Find a 2x2 Matrix with given EigenValues

1. Jul 23, 2015

Jtechguy21

1. The problem statement, all variables and given/known data
Find a 2X2 matrix that has all non-zero entries where 3 is an eigenvalue

2. Relevant equations

3. The attempt at a solution
well since the 2x2 matrix cannot be triangular, it makes things harder for me.
I have no idea where to start. I am not given any eigenvectors either.
It seems like a simple problem, but I've been stuck on it for a while.

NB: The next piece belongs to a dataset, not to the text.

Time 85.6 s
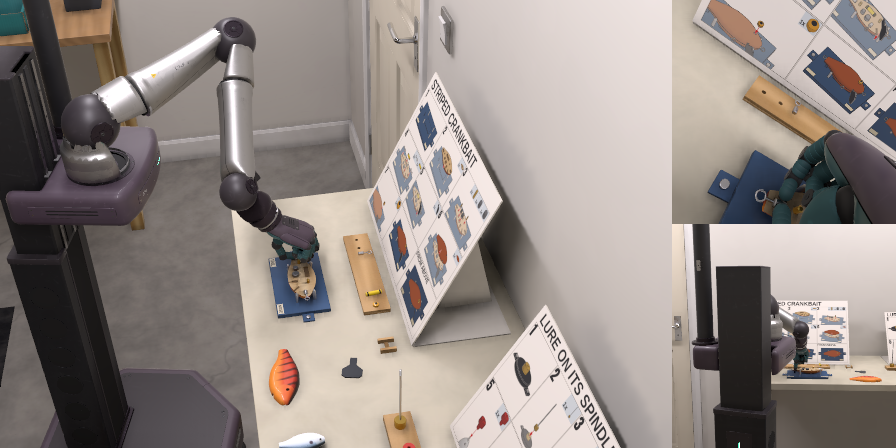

If I did not have the zero entries restriction i would have selected 2x2 matrix
A= {{3,0}{0,3}}τ

Can Someone point me in the right direction?

2. Jul 23, 2015

ShayanJ

The eigenvalue equation is for the 2X2 matrix, if written as a system of homogeneous equations, will have a solution if the determinant of the matrix of coefficients is zero. So we have the equation $\lambda^2-(a+d)\lambda+ad-bc=0$ where $\lambda$ is the given eigenvalue and a,b,c and d are the unknown matrix entries. So we have one equation for four unknowns which means this is an under-determined system. So there are an infinite number of 2X2 matrices with a given eigenvalue. Just choose three of the entries arbitrarily and determine the fourth via the above equation.

3. Jul 23, 2015

Jtechguy21

thanks for your help Shyan Using that system I was able to solve my problem :)

4. Jul 24, 2015

HallsofIvy

Staff Emeritus
First, while you said that "3 is an eigenvalue", you did NOT say that it was the only eigenvalue, a double eigenvalue. Even assuming that there are an infinite number of such 2 by 2 matrices. One way to find one is to start with the diagonal matrix $$M= \begin{bmatrix}3 & 0 \\ 0 & 3\end{bmatrix}$$. Now, for any invertible matrix, A, $AMA^{-1}$ will have the same eigenvalues so you only need to choose A so that has no 0 entries.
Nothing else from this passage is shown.